The famous home-made sweet for Karthigai Deepam, Kadalai mittai (Peanut Jaggery Chikki) is all set to get its Geographical Indication (GI) tag. Manufacturers of this special sweet held a meeting, Supervised by the sub-collector Vijayakarthikeyan, in Kovilpatti in Tuticorin district. The main purpose of this meeting was to showcase their products by as many as 15 manufactures from in and around Kovipatti region.
Mr. Selvaraj, proprietor of V.V.R. Kadalai Mittai, one of the main attendee of the meeting has been into manufacturing of this sweet from past 50 years along with his other leaders. V.V.R. Kadalai Mittai is the most famous shop in Kovilpatti. On average, V.V.R sells 50-60 kg per day.
Mr Selvaraj stated that the groundnuts are selected from the best quality usually grown in Aruppukottai and its surroundings and the jaggery from Theni district, where the sugarcane is sweet. The water used for the syrup is from the perennial river Tamirabarini which lends its taste to the famous Tirunelveli halwa also. He also said that they are going to locate and map the 20-odd manufacturers in the region and also submit a report on the goodness of the sweet to the collector to get the GI tag at the earliest.
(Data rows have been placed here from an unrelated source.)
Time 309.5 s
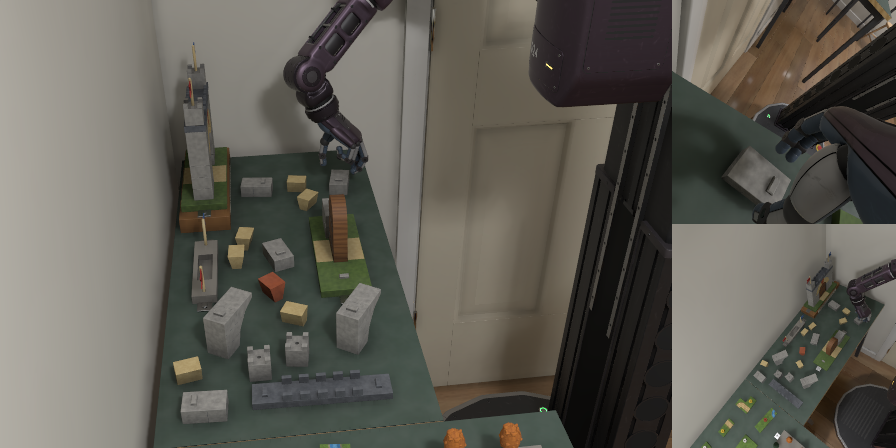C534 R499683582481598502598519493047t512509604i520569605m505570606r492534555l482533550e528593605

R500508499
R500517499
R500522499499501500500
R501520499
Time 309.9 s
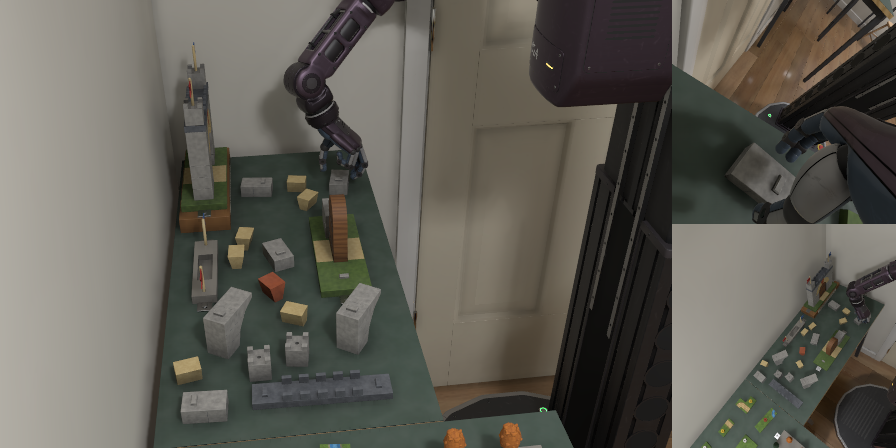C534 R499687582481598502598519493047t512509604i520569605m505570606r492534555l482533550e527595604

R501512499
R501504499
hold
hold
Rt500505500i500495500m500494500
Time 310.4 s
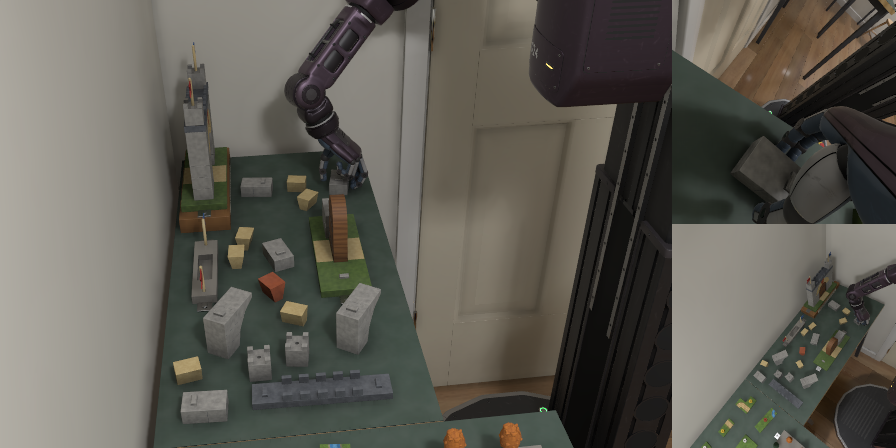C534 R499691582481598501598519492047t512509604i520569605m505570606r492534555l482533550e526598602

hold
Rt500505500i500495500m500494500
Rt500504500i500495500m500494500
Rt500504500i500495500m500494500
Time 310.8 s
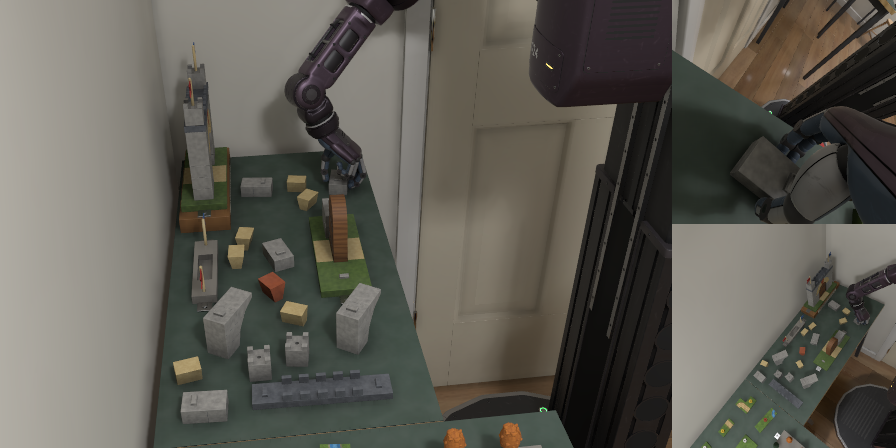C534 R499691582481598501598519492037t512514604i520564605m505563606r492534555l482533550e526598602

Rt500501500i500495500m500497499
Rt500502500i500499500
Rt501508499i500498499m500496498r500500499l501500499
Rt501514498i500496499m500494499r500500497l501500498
There are several different varieties of chikki in addition to this famous Kadalai mittai. Each chikki is named depending upon the ingredients used. Usually, ingredients such as puffed or roasted Bengal gram, sesame, puffed rice, beaten rice, and Khobara(desiccated coconut) are used. In regions of North India, especially Uttar Pradesh and Bihar, this sweet is called Layyiya Patti. Similarly, in the South Indian state of Tamil Nadu with a larger proportion of nuts to jaggery and the mixture is formed into balls rather than slabs. The most common versions are these kadalai urundai (peanut balls), ellu urundai (sesame balls) and pori urundai (puffed rice balls). In Kerala, it is made in both slab and ball forms. Peanut based sweet is called as kappalandi mithai and sesame based sweet is called as ellunda. The ones produced in Kovilpatti have held dominance over its equivalents due to its taste and quality. These are also famous in Brazil, where it is known as aspé-de-moleque and as Ka’í Ladrillo in Paraguay.